Substitution of table salt which is high on chloride with rock salt (sendha namak) is again a healthy move. In-fact, yoga practitioners recommend use of rock salt as it helps in detoxification of the body.

The Unhealthy Road:

Binging on oily, starchy or deep-fried foods or simply overeating to satisfy your appetite, is the point where trouble starts and fasts become an unhealthy religious practice.

Bringing too many sugary items, or even using much salt to pacify the craving taste buds, dilutes the healthiness of fast. Food that people tend to count on during Navratri are fried potatoes, paneer, sabudana vadas made in ghee or oil, puri/parantha made from singhada(water chestnut) flour, makhana kheer in condensed milk, cashews or nuts and some thing alike, are high on calories and load the working of your metabolism.

The key when on such food items is – take them in moderate quantity, instead of relying heavily on them.
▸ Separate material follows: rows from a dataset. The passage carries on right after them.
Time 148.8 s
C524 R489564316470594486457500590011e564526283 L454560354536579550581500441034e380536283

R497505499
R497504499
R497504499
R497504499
The bottom-line is that you shouldn’t penalise yourself with no food, but assist your body in detoxification by eating just the optimum amount of food or opt for baked and air fry recipes.

Over to You:

There are certain rules that need to be observed about your foods and eating habits, because fasts are well-knitted event of attaining good health with purified soul to offer God a sincere prayer and seek his/her blessings.